Speziell in Sachen Jugendkriminalität möchten wir das 2008 begonnene Programm „Stopp der Jugendgewalt“ weiter evaluieren und anpassen. Mit Beginn des Konzepts haben wir die Zusammenarbeit der Bereiche Justiz, Inneres, Bildung und Soziales verbessert, vor allem der Kontakt zwischen Polizei und Schulen ist intensiviert worden. Die „besten Täter“ sind die, die es gar nicht erst werden, Stichwort Prävention. Bei funktionierender und frühzeitiger Zusammenarbeit der verschiedenen Bereiche kann oft Schlimmeres verhindert werden.

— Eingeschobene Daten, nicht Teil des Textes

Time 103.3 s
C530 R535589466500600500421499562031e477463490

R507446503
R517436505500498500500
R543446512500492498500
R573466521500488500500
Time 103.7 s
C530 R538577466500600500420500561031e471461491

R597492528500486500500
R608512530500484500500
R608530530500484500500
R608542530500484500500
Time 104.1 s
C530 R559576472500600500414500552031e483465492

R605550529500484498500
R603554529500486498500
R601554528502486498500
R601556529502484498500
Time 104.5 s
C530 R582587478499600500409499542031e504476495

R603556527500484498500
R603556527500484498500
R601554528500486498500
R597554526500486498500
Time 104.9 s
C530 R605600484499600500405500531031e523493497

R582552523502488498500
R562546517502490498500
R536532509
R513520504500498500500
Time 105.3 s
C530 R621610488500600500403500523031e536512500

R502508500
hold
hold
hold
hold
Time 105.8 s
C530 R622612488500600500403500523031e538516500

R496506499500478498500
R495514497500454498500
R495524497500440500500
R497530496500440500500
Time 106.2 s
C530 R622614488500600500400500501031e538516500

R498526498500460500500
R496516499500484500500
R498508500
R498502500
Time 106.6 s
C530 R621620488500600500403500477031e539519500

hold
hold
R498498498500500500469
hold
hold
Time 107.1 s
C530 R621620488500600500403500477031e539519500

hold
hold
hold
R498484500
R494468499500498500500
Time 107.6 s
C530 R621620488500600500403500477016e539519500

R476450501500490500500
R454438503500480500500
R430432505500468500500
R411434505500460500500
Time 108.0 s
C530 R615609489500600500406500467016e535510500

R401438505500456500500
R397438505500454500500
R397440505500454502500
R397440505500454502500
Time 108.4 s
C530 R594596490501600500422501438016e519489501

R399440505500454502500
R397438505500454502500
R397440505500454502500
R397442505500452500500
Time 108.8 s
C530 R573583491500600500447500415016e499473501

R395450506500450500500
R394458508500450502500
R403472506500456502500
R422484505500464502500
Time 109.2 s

Jugendlichen, die schon einmal zum Täter geworden sind, hilft man nicht, indem man sie wegsperrt. Es ist ein Irrtum zu glauben, dass man sie dadurch von einer kriminellen Karriere abbringt, dass man sie besonders hart bestraft und im Jugendgefängnis in Gesellschaft mit anderen kriminell gewordenen Jugendlichen bringt. Vielmehr sind gerade bei Jugendlichen auch gute soziale und kulturelle Lebensbedingungen die beste Kriminalitätsprävention. Daher werden wir uns vor allem für bessere Bildung, bessere Wohnverhältnisse und für gerechte Teilhabe am gesellschaftlichen Reichtum einsetzen.
Außerdem setzen wir uns für eine bessere Qualifikation der StaatsanwältInnen und RichterInnen bei den Jugendstaatsanwaltschaften und Jugendgerichten ein.
Da auch Grünen und mir persönlich wichtig ist, dass sich möglichst alle Menschen in Bremen sicher fühlen, halten wir die Zahl der Vollzeitstellen bei der Polizei seit Jahren konstant, mit steigender Tendenz. Zum Ende der großen Koalition, im Jahr 2007, hatte die Polizei 2.310 Vollzeitstellen. Unter unserer rot-grünen Regierung kommen wir im Jahr 2014 auf 2.373 Vollzeitstellen. Um auch in Zukunft junge Kräfte bei der Polizei zu haben, sollen zum 1. Oktober 2015 insgesamt 100 Polizei-Anwärterinnen und -Anwärter durch die Polizei Bremen und die Ortspolizeibehörde Bremerhaven eingestellt werden.
Was die Besoldung von Polizisten im Streifendienst nach A 9 auf einer A 10er-Stelle angeht, haben Sie recht. Die Unzufriedenheit darüber ist allerdings „hausgemacht“, da die Polizei diesen Stellenplan aufgestellt hat, ohne ihn mit entsprechenden Finanzmitteln hinterlegen zu können.
Grundsätzlich sollten Sie wissen, dass Bremen eins von fünf Bundesländern ist, in denen das Einstiegsamt des mittleren Dienstes bei A 9 beginnt. In den 10 anderen Bundesländern und beim Bund liegt das Einstiegsamt des mittleren Dienstes in der Besoldungsstufe A 7. Bremens Polizistinnen und Polizisten sind also bei weitem nicht die „Ärmsten“, obwohl wir uns als Haushaltsnotlageland auf dem Konsolidierungspfad befinden und jedes Jahr Sanierungshilfen in Höhe von 300 Mio. Euro vom Bund und den anderen Ländern bekommen, wenn es uns gelingt, die Konsolidierungsverabredungen mit Bund und Ländern einzuhalten.